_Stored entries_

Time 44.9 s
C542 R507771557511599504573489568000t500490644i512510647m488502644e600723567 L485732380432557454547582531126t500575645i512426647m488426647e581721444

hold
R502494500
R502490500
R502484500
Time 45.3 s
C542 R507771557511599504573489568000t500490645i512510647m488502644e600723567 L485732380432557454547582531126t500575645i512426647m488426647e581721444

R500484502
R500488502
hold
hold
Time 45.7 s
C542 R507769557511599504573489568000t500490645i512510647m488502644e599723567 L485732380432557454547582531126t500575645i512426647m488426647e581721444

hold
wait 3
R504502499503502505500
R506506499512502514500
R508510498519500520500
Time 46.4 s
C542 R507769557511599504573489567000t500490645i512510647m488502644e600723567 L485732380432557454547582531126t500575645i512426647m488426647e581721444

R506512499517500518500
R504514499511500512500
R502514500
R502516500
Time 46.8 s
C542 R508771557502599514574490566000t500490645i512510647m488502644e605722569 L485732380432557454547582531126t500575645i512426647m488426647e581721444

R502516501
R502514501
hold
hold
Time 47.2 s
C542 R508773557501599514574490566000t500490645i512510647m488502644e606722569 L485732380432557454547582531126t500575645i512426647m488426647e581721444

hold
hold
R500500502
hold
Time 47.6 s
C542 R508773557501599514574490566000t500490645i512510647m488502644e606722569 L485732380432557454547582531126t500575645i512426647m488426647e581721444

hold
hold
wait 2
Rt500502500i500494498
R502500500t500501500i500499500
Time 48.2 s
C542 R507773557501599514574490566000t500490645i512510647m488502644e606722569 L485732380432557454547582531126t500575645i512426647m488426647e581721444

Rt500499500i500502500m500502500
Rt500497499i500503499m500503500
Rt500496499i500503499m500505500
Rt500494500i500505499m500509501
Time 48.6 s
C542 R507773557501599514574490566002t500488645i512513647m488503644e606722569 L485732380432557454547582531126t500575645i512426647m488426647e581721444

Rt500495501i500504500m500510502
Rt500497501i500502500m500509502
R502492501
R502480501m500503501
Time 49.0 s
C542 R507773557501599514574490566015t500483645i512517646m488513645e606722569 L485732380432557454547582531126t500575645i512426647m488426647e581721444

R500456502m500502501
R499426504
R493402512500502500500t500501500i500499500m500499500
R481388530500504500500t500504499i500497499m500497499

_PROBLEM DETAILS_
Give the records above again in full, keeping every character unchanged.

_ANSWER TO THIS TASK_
Time 44.9 s
C542 R507771557511599504573489568000t500490644i512510647m488502644e600723567 L485732380432557454547582531126t500575645i512426647m488426647e581721444

hold
R502494500
R502490500
R502484500
Time 45.3 s
C542 R507771557511599504573489568000t500490645i512510647m488502644e600723567 L485732380432557454547582531126t500575645i512426647m488426647e581721444

R500484502
R500488502
hold
hold
Time 45.7 s
C542 R507769557511599504573489568000t500490645i512510647m488502644e599723567 L485732380432557454547582531126t500575645i512426647m488426647e581721444

hold
wait 3
R504502499503502505500
R506506499512502514500
R508510498519500520500
Time 46.4 s
C542 R507769557511599504573489567000t500490645i512510647m488502644e600723567 L485732380432557454547582531126t500575645i512426647m488426647e581721444

R506512499517500518500
R504514499511500512500
R502514500
R502516500
Time 46.8 s
C542 R508771557502599514574490566000t500490645i512510647m488502644e605722569 L485732380432557454547582531126t500575645i512426647m488426647e581721444

R502516501
R502514501
hold
hold
Time 47.2 s
C542 R508773557501599514574490566000t500490645i512510647m488502644e606722569 L485732380432557454547582531126t500575645i512426647m488426647e581721444

hold
hold
R500500502
hold
Time 47.6 s
C542 R508773557501599514574490566000t500490645i512510647m488502644e606722569 L485732380432557454547582531126t500575645i512426647m488426647e581721444

hold
hold
wait 2
Rt500502500i500494498
R502500500t500501500i500499500
Time 48.2 s
C542 R507773557501599514574490566000t500490645i512510647m488502644e606722569 L485732380432557454547582531126t500575645i512426647m488426647e581721444

Rt500499500i500502500m500502500
Rt500497499i500503499m500503500
Rt500496499i500503499m500505500
Rt500494500i500505499m500509501
Time 48.6 s
C542 R507773557501599514574490566002t500488645i512513647m488503644e606722569 L485732380432557454547582531126t500575645i512426647m488426647e581721444

Rt500495501i500504500m500510502
Rt500497501i500502500m500509502
R502492501
R502480501m500503501
Time 49.0 s
C542 R507773557501599514574490566015t500483645i512517646m488513645e606722569 L485732380432557454547582531126t500575645i512426647m488426647e581721444

R500456502m500502501
R499426504
R493402512500502500500t500501500i500499500m500499500
R481388530500504500500t500504499i500497499m500497499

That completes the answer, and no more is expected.